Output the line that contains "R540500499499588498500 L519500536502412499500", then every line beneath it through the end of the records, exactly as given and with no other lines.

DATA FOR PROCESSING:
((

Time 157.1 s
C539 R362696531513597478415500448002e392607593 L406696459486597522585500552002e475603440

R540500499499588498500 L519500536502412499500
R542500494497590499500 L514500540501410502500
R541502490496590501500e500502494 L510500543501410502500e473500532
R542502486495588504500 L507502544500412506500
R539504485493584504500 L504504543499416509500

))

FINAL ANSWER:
R540500499499588498500 L519500536502412499500
R542500494497590499500 L514500540501410502500
R541502490496590501500e500502494 L510500543501410502500e473500532
R542502486495588504500 L507502544500412506500
R539504485493584504500 L504504543499416509500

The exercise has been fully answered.